Partant quatrième, il prit un départ canon et s'infiltra en tête dès son premier passage à Sainte-Devote. Il n'allait plus lâcher le commandement de toute l'épreuve et mettre tous les pilotes, excepté Jacky « Rainmaster » Ickx, à un tour et plus. Il conserva le cap sous une pluie torrentielle qui aurait causé l'arrêt immédiat d'une course en 2019 et durant deux heures et demi, ininterrompues celles-ci.

Pire (ou mieux) encore, dix-huit monoplaces parvinrent à rejoindre l'arrivée. Autrement dit, Beltoise eut pas moins de 80 dépassements à effectuer à force de rejoindre des retardataires ! Ceci à Monaco avec son étroitesse légendaire, à une époque où on commençait à peine à prendre conscience du danger omniprésent et à mieux sécuriser les environs.
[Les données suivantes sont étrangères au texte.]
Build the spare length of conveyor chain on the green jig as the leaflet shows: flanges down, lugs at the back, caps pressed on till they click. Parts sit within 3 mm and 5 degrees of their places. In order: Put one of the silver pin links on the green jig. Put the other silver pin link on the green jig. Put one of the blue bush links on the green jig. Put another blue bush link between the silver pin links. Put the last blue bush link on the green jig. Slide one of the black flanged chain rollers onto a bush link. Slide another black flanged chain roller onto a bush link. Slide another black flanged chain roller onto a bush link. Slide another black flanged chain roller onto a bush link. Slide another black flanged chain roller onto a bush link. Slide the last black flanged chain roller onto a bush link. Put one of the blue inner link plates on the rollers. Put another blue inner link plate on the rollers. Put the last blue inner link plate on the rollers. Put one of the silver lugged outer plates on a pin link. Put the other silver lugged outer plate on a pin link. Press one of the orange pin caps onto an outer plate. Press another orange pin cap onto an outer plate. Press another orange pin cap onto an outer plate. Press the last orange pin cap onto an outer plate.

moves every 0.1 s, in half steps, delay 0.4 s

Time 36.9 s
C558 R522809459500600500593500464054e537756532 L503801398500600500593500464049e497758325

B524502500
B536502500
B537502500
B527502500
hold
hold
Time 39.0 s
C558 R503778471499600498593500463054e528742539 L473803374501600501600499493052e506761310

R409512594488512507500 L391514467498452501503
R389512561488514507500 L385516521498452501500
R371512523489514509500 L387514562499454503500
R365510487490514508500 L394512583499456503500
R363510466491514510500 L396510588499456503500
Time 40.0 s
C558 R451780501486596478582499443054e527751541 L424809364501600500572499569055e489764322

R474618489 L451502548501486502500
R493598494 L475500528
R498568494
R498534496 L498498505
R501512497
Ajoutons à cela une une BRM au moteur brutal peu adapté à la Principauté et qui ne valait clairement pas cette position. D'ailleurs, il ne marqua pas le moindre point du reste de la saison !

Le tout toujours avec un seul bras en pleine capacité.

Héritage en cours

Ce sera hélas son dernier vrai fait d'arme, ainsi que de son équipe qui signait là sa dernière victoire. Beltoise déplora d'ailleurs que son patron Louis Stanley conserva le trophée du pilote ! Il lutta pour le podium à Mosport en 1973 – aidé en partie par la première intervention de la Safety Car qui se plaça devant le mauvais leader ! – avant d'y monter une dernière fois à Kyalami en 1974. Si BRM n'allait pas tarder à couler, Beltoise quitta surtout la F1 histoire de ne pas y laisser sa peau comme son beau-frère François Cevert, entre autres.

Heureusement, d'autres représentants tricolores commençaient à égayer les courses : Patrick Depailler prit la place de Cevert chez Tyrrell, Jacques Laffite et Jean-Pierre Jabouille faisaient leurs gammes, en attendant Didier Pironi, René Arnoux, Patrick Tambay et compagnie.

Relancer l'élan français automobile et remporter une course avec un bras : nul doute que Jean-Pierre Beltoise mérite une meilleure reconnaissance.